01/09/14

Un giorno le nostre vite s'incontreranno ancora libere da Luoghi e Nomi | LE TRE VIE

LE TRE VIE
Dal 1789 va crescendo in Europa lenta lenta la diffusione del pensiero indiano, con retrocessioni periodiche seguite da avanzamenti appena maggiori. La filosofia nata dall'induismo e dal buddhismo dilaga e qualcosa la rende più ammaliante della tradizione d'origine greca. O forse no? Soltanto un'assimilazione almeno parziale potrebbe consentire una risposta, ma come ottenerla? Credo che si possa procedere, come per ogni impresa, o per uno o per tre. Per uno: ci si può immergere nello yoga, che quasi tutti credono di conoscere e fors'anche d'aver praticato, ma che in Europa è pressoché ignoto, nonostante l'impeccabile esposizione che Eliade ne fece. Noi si deforma in ginnastica l'arte indiana per eccellenza, sconosciuta altrove. Essa fa accedere al cuore di ogni scuola filosofica non mercé parole, ma attraverso un adattamento sia corporeo che spirituale, integro.

Invece che sull'ascolto di frasi gioca su sforzi muscolari, respirazioni, torsioni del corpo, educando inflessibilmente nervi, tendini, carni, fino a regolare in armonia ormoni, sentimenti, meditazioni: fino a liberare, a far raggiungere uno stato in cui ci si distingue dal corpo e dai pensieri, diventando divini (adhyatmayoga), con divina serenità (atmaprasada). Dall'unico yoga si diparte ogni scuola indù, anche se dovremo aspettarci, conoscendo l'India, di vedere confutata quest'opinione nientemeno che dal metafisico sommo, Sankara. Infatti dello yoga si può anche fare a meno. Scrisse Pessoa nel poemetto In un paese d'estate del volume "Il violinista pazzo": Un giorno, quando il tempo sarà cessato, le nostre vite s'incontreranno ancora, libere da Luoghi e Nomi.
Non resterà altro di ciascuno di noi che potrà sembrare naturale in quel Giorno. Là, a quel giorno, il maestro di yoga desidera trasporci: a un punto non situato però dopo la morte, ma presente, anche se inesteso, esente da luoghi e nomi, fatto di pura attenzione.

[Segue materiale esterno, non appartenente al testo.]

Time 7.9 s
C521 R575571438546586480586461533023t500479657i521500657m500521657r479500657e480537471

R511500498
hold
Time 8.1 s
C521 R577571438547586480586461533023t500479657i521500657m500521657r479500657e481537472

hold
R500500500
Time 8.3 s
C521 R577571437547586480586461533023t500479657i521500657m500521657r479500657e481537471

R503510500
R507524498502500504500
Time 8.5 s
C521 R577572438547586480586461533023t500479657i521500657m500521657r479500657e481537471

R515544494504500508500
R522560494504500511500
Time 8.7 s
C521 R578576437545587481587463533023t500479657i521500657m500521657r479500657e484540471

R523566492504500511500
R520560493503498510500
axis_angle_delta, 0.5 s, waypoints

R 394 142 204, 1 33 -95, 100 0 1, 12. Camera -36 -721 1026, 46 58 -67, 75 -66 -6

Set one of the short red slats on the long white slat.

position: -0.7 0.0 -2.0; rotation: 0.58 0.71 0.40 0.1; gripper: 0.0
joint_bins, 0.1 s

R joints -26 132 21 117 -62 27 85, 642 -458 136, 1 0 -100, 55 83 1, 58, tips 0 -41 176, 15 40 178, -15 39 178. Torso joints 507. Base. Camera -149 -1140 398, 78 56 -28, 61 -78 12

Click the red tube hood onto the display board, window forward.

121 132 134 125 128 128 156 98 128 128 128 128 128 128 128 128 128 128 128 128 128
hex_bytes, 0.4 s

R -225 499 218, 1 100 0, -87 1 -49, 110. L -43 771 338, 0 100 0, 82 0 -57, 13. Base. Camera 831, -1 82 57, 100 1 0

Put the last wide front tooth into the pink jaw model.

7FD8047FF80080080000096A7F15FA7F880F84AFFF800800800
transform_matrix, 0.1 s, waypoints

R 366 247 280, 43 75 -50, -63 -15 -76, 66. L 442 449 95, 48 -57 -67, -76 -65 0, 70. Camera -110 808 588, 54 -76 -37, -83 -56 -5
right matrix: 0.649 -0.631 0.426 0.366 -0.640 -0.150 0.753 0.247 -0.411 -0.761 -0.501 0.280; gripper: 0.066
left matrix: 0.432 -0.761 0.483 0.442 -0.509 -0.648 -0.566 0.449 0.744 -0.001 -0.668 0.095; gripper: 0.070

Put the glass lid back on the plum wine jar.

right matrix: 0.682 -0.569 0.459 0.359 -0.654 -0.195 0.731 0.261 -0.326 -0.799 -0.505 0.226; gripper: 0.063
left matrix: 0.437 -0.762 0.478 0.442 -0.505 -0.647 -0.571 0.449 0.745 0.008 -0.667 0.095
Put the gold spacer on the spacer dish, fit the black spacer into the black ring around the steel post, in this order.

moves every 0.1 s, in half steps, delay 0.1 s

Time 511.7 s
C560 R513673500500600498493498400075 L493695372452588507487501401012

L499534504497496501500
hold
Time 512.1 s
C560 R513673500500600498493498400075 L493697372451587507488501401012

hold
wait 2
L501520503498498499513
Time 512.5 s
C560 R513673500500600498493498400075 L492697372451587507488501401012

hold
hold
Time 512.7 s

Ma esiste un metodo diverso, triadico, che si può anche interpretare come una classificazione di tre tipi umani: il razionale, il sentimentale, e chi è immerso in una vita da cui si sia strappata ogni teodicea. In tre maniere distinte si accede alla liberazione. La prima è la quiete assoluta: si oblia interamente la persona alla quale ci illudiamo di appartenere. Il sentimento esuberante che tocchi il massimo dell'intensità anch'esso ci spinge a liberarci. E la furia della passione al suo apice offre l'identico affrancamento. Chi percorre una sola delle tre vie rifiuta di ammettere le altre: chi pensa in modo rigoroso esclude che la piena dei sentimenti porti alla stessa meta e ancor più che la passione scandalosa conduca esattamente, con altrettanta efficacia, dove egli si trova. Ma nell'insieme delle sue filosofie l'India impartisce l'istruzione necessaria per ammettere tutt'e tre le strade alla liberazione; vi si conia la leggenda secondo cui Sankara, per conoscere l'amore, s'incarnò mercé lo yoga nel corpo di Amaruka, il re poeta, e così scrisse poesie dove la non-dualità e l'esperienza d'amore sono tutt'uno:
Sulla terrazza del palazzo [o nel tempio] lei [o la cosa o l'oggettività] e dovunque lei, alle spalle lei, . davanti lei, sul letto lei e in ogni strada lei; malato di separazione da lei, anima mia, non c'è altra forma [o natura] per me se non lei, lei, lei, lei, lei nel mondo intero: questo sarebbe non essere due? 
Forse questi versi potranno conciliare almeno la via del conoscere e quella del sentire. La conoscenza intellettiva (jnana) e la fede o follia religiosa (bhakti) si distinguono sì nitidamente, tuttavia, disgiunte e divergenti come sono, guidano al medesimo esito, entrambe si protendono ugualmente alla liberazione. Kakuzo Okakura, un pensatore giapponese in stretto contatto con i condottieri della rinascenza bengalese del primo dopoguerra, desiderava insegnare ad abbracciare in un unico prospetto l'intera storia dell'Oriente diceva che a Sankara, maestro di ragione e rigore, per forza dovevano seguire Ràmanuja e Caitanya, maestri d'afflato, come in Giappone alle scuole razionali buddhiste non potevano che succedere gli ammaestramenti all'abbandono di fronte alla luce infinita di Amida. Chi rifletta sulla concordia finale dei due atteggiamenti contrapposti, conoscenza e fede, alla fine li saprà considerare equivalenti.